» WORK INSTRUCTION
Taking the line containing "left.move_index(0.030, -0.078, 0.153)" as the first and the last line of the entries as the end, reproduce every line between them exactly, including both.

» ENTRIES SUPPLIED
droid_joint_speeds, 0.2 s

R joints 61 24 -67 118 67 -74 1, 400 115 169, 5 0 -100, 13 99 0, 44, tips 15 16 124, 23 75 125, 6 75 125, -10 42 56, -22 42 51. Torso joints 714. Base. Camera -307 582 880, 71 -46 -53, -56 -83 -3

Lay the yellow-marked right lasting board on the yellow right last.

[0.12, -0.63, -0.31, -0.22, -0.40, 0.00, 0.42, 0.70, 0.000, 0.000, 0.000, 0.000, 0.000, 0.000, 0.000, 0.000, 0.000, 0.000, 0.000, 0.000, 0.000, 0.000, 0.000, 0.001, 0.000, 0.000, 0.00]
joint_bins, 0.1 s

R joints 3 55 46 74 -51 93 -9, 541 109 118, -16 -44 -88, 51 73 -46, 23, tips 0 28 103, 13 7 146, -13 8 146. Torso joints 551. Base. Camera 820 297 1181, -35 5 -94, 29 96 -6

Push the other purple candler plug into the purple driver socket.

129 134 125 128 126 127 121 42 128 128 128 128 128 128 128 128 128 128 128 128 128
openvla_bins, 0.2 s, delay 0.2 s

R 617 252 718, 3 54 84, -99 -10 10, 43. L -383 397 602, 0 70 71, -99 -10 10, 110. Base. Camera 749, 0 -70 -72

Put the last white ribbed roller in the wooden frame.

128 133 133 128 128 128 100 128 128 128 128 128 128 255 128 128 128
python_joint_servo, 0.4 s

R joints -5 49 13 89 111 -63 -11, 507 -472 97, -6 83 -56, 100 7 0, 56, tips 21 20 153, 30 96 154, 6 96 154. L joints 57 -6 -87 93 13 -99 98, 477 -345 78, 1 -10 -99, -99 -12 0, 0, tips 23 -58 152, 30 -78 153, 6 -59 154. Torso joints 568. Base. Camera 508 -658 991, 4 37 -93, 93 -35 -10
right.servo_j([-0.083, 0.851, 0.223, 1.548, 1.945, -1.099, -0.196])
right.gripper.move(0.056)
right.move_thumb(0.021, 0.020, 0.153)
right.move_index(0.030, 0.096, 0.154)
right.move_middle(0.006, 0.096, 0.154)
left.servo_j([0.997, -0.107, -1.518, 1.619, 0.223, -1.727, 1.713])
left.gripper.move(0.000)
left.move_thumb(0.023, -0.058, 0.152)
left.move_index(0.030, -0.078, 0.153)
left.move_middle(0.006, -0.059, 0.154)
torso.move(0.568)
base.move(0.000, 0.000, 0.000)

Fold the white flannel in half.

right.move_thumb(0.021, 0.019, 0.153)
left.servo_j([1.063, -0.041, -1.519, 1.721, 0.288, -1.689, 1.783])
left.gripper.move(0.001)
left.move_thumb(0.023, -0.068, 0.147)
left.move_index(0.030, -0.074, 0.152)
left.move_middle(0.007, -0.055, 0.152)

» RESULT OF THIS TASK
left.move_index(0.030, -0.078, 0.153)
left.move_middle(0.006, -0.059, 0.154)
torso.move(0.568)
base.move(0.000, 0.000, 0.000)

Fold the white flannel in half.

right.move_thumb(0.021, 0.019, 0.153)
left.servo_j([1.063, -0.041, -1.519, 1.721, 0.288, -1.689, 1.783])
left.gripper.move(0.001)
left.move_thumb(0.023, -0.068, 0.147)
left.move_index(0.030, -0.074, 0.152)
left.move_middle(0.007, -0.055, 0.152)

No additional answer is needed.